Sunday 23 February 2003
IN a show of support for Iraq coupled with appeals for Saddam Hussein to disarm, foreign ministers for more than half the world have urged Baghdad to comply with UN resolutions while adding their voice to the millions of people who oppose war.
A declaration prepared for a Non-Aligned Movement summit also said that if Iraq continued to cooperate with UN inspectors in eliminating weapons of mass destruction, the debilitating sanctions imposed on Baghdad after the 1991 Gulf War should finally be lifted.
Although the draft declaration endorsed today by foreign ministers addressed US concerns by stressing that Baghdad must comply with Security Council resolution 1441 - which demands that Iraq disarm - its overall tone left no doubt that the Non-Aligned Movement does not want to see a military attack.
Leaders of the movement's 114 mostly developing nations, representing 55 per cent of the world's population and nearly two-thirds of UN members, were expected to endorse the declaration at their summit starting on Monday.
US confrontations with Iraq and North Korea - nations allegedly possessing weapons of mass destruction - dominated preparations for the summit.
"We reiterate our commitment to the fundamental principles of the non-use of force and respect for the sovereignty, territorial integrity, political independence and security of all member states," the document on Iraq said.
There were two days of wrangling over the document's precise wording. The latest version dropped the characterisation by some Arab countries of any conflict as "aggression".
"It is a balanced statement because it shows everyone is against unilateral action against Iraq or any other country," said Gholomali Khoshroo, Iran's deputy foreign minister. "At the same time, they have urged Iraq to cooperate with the United Nations."
"What we want is full compliance with Resolution 1441," said US envoy Charles Twining, an observer at the conference. "It's really that simple."
Iraq is a founding member of the Non-Aligned Movement, which was set up in 1955 to pave a neutral path between the United States and the Soviet bloc and which regularly opposes military action against any Third World state.
The draft declaration paid a nod to massive anti-war protests around the world, and came a day before summit host Malaysia holds a peace rally organisers expect to draw as many as 200,000 people.
"We are fully cognisant of the concerns expressed by millions in our countries, as well as in other parts of the world, who reject war and believe, like we do, that war against Iraq would be a destabilising factor for the whole region," it said.
Not everyone at the summit faulted what the protesters perceive as US President George W Bush's hawkish stance on Iraq. Nobel Peace laureate Jose Ramos Horta said Bush's Iraq policy deserves more credit for boosting Baghdad's cooperation with UN demands to disarm.

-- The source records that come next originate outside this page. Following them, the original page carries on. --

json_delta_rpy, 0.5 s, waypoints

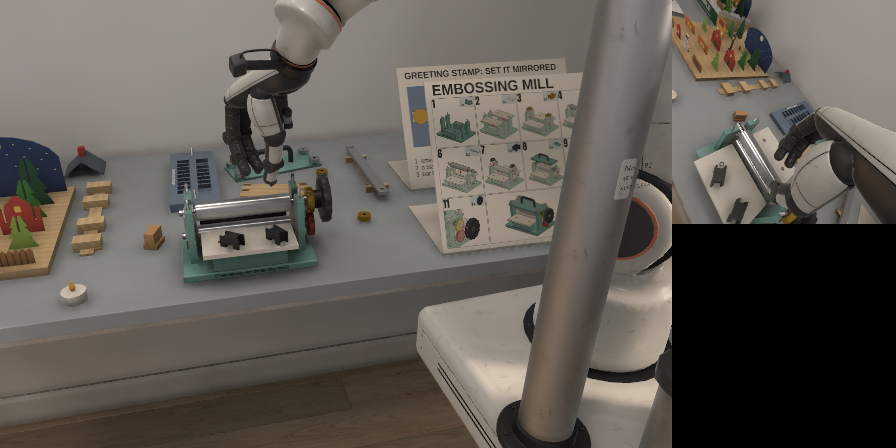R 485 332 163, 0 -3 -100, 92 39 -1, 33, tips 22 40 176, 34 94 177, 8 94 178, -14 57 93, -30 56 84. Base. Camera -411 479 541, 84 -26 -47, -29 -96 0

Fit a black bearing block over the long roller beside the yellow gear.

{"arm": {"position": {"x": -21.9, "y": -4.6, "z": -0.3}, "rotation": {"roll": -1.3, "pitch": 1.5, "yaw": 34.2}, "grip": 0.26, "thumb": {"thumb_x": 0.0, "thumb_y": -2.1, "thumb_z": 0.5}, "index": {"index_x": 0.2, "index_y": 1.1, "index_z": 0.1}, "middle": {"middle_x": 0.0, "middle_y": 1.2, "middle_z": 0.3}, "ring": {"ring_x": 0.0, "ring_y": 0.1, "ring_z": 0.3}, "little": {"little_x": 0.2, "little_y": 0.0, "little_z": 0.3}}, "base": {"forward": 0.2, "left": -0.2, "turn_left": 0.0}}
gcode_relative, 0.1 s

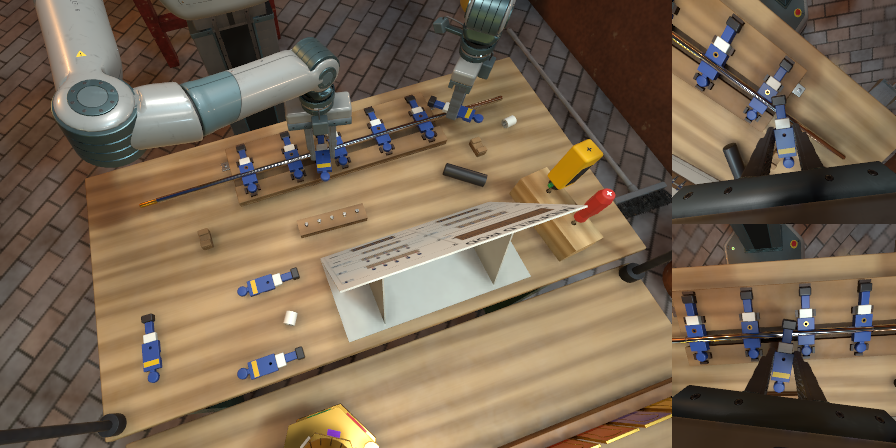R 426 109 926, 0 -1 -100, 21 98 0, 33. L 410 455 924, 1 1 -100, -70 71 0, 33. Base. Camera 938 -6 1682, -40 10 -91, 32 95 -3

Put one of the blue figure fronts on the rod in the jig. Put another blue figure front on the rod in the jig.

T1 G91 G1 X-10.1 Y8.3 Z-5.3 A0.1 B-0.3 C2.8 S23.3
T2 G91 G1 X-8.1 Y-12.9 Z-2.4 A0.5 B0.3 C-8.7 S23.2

"If President Bush had not threatened to go to war in a credible manner by building forces in the region, would Saddam Hussein have invited the weapons inspectors back?" said Ramos Horta, foreign minister for East Timor, which will formally join the Non-Aligned Movement on Monday.
"Did he invite them back because of the charming French attitude or because of the German pacifist attitude, or because he knows that George W Bush means business?"
North Korea - another non-aligned state - wanted the final declaration to condemn Washington for causing its crisis over nuclear development, but diplomats from other countries baulked at that request.
Meanwhile, North Korea resisted calls by fellow summit participants to return to a key nuclear treaty, prompting some nations to say they feared peace in Asia was in jeopardy.
"We are trying to find a middle way where we take note of North Korea's withdrawal and hope they will rejoin the Non-Proliferation Treaty," Malaysian foreign minister Syed Hamid Albar said. "They must accept there is a fear of a nuclear threat and it will jeopardise peace and security."
He said Malaysia is drafting wording that "we think reflects the Korean concern and also reflects the concerns of non-aligned countries".
The North Korea crisis began in October when US officials said that Pyongyang admitted having a covert nuclear program. Washington and its allies suspended fuel shipment to North Korea as punishment, and Pyongyang retaliated by expelling UN monitors and pulling out of the treaty.